We went down to the free clinic for our blood tests. Back in those days, the only reason for a blood test was to get married. When he fainted, I found out he was afraid of blood. The anti-war stuff began to make sense. Three days later the doctor called to apologize. One of the vials of blood broke on the way to be tested at the lab. It was his vial and we had to go back. This time, he brought his own smelling salts.

When the blood tests were finally OK d, he met me downtown to get our marriage license at city hall after work. We were there when the news broke that Martin Luther King was assassinated. The riot was already happening, starting on the south side and moving north.

“Go home,” the city hall clerk said, but first we had to go get our wedding rings at Marshall Fields. In those days there was only one, the one downtown. I paid for the rings with my charge card, one of the first issued. We bought two silver bands, $19 each.

By then, the streets were filled with blacks. (They weren't African American for another decade.) We ducked into a movie theater and decided it was probably safer there than on the street. It was an old movie theater subsidized by the University of Chicago that showed nothing but classic film twenty four hours a day. To make it more available to the students, the charge was only 99 cents, but that meant it was always filled with drunks and weirdos instead of kids. Downstairs was a combination of booze and piss. Upstairs was put aside for women only, but the lesbians were going at it up there.

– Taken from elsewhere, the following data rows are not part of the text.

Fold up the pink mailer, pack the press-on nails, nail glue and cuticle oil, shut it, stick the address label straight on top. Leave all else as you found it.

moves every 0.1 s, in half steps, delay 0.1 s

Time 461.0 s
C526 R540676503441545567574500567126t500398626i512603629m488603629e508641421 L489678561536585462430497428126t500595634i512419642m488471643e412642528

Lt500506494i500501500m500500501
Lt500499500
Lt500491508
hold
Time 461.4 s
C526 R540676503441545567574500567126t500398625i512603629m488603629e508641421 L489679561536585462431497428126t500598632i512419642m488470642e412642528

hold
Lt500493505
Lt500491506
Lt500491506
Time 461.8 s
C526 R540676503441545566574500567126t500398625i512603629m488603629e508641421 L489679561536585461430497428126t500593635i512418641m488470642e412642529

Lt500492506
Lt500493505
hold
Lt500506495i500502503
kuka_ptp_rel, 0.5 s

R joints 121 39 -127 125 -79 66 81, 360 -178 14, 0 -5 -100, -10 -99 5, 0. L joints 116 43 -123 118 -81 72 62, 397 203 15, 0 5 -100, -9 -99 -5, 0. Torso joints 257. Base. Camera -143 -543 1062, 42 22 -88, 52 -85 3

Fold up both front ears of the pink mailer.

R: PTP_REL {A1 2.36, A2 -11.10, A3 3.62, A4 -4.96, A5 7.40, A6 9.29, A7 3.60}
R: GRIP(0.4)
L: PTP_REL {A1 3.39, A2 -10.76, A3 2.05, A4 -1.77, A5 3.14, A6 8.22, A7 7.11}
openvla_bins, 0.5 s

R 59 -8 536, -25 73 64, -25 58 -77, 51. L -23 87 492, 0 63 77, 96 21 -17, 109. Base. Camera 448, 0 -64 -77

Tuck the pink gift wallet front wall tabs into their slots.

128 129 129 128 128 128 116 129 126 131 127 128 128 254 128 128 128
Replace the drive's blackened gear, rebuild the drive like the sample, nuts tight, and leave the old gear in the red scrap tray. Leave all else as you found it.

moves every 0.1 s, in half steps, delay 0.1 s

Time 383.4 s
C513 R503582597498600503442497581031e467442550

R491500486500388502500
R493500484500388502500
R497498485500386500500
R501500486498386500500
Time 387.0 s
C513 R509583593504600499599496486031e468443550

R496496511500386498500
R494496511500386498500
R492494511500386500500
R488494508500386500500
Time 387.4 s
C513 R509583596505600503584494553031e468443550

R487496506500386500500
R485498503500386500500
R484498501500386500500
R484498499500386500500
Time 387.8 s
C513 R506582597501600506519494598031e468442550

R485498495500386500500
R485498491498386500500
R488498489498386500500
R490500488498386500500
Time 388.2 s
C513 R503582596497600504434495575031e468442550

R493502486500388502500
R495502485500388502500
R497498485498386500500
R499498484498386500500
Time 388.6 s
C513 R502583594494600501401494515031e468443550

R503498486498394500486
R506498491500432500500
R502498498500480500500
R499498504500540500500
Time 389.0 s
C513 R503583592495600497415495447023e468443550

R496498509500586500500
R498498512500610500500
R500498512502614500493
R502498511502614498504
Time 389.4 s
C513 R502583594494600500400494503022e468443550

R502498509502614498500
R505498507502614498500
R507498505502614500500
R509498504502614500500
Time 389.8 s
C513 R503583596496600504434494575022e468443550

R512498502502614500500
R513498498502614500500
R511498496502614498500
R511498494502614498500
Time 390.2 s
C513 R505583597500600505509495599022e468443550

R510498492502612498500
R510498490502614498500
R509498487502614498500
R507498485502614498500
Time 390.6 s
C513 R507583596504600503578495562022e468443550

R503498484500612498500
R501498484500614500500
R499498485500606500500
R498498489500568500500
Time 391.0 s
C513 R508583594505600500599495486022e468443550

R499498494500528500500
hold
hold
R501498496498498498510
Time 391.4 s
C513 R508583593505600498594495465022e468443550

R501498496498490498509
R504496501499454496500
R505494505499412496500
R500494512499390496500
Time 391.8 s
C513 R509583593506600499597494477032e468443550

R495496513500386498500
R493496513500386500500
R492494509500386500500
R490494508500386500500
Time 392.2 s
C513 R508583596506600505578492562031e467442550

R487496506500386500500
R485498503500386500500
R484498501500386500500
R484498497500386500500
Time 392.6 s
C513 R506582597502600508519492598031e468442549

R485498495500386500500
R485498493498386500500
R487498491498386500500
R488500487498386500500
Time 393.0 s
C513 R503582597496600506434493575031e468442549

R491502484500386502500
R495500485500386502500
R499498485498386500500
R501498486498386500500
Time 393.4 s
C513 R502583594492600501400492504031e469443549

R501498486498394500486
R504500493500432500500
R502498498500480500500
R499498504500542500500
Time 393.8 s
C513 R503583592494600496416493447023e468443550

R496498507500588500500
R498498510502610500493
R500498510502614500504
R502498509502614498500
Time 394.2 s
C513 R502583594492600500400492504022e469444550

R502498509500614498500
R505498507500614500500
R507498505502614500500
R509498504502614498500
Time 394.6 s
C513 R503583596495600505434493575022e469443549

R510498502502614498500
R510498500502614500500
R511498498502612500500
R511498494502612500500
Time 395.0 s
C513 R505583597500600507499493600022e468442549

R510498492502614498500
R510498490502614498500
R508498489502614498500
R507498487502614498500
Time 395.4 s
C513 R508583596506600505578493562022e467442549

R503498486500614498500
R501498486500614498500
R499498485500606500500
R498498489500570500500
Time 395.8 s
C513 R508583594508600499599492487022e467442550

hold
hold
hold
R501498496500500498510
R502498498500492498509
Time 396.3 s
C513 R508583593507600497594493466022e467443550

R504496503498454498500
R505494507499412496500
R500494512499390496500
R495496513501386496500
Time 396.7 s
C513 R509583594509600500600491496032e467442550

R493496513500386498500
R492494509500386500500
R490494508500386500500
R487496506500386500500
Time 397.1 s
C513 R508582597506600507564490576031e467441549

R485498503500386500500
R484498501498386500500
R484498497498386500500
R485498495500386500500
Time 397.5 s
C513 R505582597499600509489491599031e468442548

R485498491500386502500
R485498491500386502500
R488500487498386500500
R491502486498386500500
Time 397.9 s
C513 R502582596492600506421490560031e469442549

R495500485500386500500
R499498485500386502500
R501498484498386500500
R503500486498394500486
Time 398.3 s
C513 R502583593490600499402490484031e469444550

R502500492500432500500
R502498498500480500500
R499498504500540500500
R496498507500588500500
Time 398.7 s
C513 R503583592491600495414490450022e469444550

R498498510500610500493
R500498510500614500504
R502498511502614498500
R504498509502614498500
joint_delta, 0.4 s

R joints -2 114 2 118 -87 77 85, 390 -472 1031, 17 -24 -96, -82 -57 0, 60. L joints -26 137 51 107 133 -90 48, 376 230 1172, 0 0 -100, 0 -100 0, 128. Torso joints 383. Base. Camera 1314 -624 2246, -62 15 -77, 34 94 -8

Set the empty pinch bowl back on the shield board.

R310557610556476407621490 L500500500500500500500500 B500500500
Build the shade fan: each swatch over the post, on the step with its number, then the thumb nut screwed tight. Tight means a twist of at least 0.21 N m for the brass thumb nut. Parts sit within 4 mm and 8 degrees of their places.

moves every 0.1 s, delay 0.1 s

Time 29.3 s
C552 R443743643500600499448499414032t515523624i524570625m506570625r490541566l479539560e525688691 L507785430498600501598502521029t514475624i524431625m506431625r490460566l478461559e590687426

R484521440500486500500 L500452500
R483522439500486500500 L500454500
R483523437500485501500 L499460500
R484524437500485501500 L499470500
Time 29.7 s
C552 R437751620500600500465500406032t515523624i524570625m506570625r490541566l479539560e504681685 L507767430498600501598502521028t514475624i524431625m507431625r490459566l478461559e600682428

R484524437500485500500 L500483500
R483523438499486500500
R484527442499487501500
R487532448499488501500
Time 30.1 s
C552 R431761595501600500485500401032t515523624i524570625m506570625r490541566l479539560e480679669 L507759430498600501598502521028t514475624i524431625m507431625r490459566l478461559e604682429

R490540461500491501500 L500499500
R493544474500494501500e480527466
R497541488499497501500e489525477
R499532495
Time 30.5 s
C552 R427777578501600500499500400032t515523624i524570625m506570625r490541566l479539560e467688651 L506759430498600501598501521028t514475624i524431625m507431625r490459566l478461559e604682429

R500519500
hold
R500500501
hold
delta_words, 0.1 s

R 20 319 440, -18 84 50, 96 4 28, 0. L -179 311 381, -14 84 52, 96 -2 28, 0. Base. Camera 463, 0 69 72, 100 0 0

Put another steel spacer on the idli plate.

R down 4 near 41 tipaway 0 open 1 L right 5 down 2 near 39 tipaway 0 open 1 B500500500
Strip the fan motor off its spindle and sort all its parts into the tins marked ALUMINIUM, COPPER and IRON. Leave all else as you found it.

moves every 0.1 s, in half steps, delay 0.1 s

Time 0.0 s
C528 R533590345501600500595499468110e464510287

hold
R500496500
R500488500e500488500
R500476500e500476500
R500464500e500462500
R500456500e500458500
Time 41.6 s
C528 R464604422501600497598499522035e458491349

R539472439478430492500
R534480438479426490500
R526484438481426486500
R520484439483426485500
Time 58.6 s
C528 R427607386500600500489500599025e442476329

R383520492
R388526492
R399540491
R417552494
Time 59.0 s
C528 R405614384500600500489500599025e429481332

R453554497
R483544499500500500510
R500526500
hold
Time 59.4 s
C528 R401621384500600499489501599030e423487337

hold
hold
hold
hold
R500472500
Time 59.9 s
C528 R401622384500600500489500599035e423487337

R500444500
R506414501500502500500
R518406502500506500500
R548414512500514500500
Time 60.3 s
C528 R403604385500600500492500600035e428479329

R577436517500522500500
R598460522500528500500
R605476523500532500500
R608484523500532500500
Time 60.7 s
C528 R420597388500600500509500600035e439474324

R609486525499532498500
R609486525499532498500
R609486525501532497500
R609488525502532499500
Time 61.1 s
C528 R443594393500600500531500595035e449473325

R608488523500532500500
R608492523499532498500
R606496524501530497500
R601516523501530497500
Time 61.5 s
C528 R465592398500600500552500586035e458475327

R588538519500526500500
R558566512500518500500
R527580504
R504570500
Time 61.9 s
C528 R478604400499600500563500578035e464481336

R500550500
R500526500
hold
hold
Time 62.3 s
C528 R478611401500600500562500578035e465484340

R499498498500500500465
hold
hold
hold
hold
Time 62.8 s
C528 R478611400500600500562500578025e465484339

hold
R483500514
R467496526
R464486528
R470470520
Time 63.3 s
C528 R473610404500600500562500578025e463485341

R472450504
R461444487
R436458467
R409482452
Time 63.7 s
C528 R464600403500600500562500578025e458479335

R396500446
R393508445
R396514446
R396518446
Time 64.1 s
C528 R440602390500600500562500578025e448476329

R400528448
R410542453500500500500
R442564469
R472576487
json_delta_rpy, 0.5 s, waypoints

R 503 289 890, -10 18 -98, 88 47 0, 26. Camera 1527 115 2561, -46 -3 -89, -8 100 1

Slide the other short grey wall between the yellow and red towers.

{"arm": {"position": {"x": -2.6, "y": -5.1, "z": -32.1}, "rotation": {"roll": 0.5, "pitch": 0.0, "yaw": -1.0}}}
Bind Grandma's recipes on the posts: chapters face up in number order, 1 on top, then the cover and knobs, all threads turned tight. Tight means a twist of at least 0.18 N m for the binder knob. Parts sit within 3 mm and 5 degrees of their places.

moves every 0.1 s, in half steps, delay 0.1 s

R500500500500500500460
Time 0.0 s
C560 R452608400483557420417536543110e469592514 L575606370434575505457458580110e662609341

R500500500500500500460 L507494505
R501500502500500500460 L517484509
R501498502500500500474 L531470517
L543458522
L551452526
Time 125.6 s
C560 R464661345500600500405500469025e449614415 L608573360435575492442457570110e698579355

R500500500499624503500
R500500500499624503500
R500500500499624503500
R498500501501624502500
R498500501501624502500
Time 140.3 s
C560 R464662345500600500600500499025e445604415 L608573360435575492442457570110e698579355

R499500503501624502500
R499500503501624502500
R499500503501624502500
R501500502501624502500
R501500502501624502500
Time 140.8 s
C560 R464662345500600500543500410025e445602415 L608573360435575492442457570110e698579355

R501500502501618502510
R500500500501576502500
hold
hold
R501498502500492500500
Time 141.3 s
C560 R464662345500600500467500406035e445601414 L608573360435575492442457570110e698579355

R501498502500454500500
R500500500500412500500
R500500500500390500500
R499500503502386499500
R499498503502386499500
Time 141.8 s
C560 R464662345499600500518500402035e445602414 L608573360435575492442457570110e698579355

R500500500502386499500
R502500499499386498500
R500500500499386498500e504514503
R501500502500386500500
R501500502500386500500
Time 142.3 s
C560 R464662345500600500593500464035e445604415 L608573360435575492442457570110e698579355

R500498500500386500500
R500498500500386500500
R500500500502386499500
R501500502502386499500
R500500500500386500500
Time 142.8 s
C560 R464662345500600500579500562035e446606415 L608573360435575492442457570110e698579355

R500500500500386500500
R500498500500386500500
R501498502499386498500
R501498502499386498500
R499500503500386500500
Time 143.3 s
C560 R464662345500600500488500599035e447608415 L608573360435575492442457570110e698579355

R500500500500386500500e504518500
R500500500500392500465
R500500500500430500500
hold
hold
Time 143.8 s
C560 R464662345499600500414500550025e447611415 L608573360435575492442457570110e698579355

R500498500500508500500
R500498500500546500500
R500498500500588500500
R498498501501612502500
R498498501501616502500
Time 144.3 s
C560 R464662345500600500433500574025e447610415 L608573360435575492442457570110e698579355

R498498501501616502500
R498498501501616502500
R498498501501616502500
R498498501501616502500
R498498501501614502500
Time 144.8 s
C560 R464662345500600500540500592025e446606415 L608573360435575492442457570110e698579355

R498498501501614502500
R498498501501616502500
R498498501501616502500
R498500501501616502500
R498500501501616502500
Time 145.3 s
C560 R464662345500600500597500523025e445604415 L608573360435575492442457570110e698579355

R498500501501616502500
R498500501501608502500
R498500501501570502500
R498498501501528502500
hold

We found a spot downstairs, covered the seats with napkins, and watched Marx Brothers comedies for three hours as old men and women beside us mumbled about whatever was on their mind. It could have been a bag lady convention.

I had my own commie bag lady up on Surf Street and finally had enough. We went to the lobby, peered out and listened to glass breaking up and down the street. A Clark Street bus came rumbling. We jumped on board, the only two passengers with a petrified driver. He kept asking us if we wanted to get off at various places so he could take his bus farther north and abandon it somewhere.

We wound up at the same bar where we'd met. George was there, with a shot gun across the bar and a pistol in his hand ready to protect his establishment. We stood outside for a while watching Chicago go up like a fireworks display. It looked like the fires wouldn't come this far north but it was a night to stay awake. Bill pulled a couple of joints out of his wallet and we lit up. After an hour or two, we went behind the bar with George's pistol and took turns shooting rats, laughing with every shot, until a patrol car came up to the front, lights flashing. We dropped the gun and ran down the alley back to my apartment.

We found out later the bag lady had wandered into a riot and got herself killed.

Three days later, we were married at city hall during my coffee break. Friends bought us a wedding pizza sprinkled with pot instead of oregano.

A week later I came down from a marijuana haze and I realized I had made the biggest mistake in my life. Bill gave up giving me back rubs, became a Republican and railed against the deadbeats on welfare. He told his friends that he believed in women's liberation saying he allowed me to continue working. The Sixties were over as far as he was concerned.

I regretted not being nicer to the bag lady that first day in the bar on Clark Street. Funny how a little thing like that can change your life.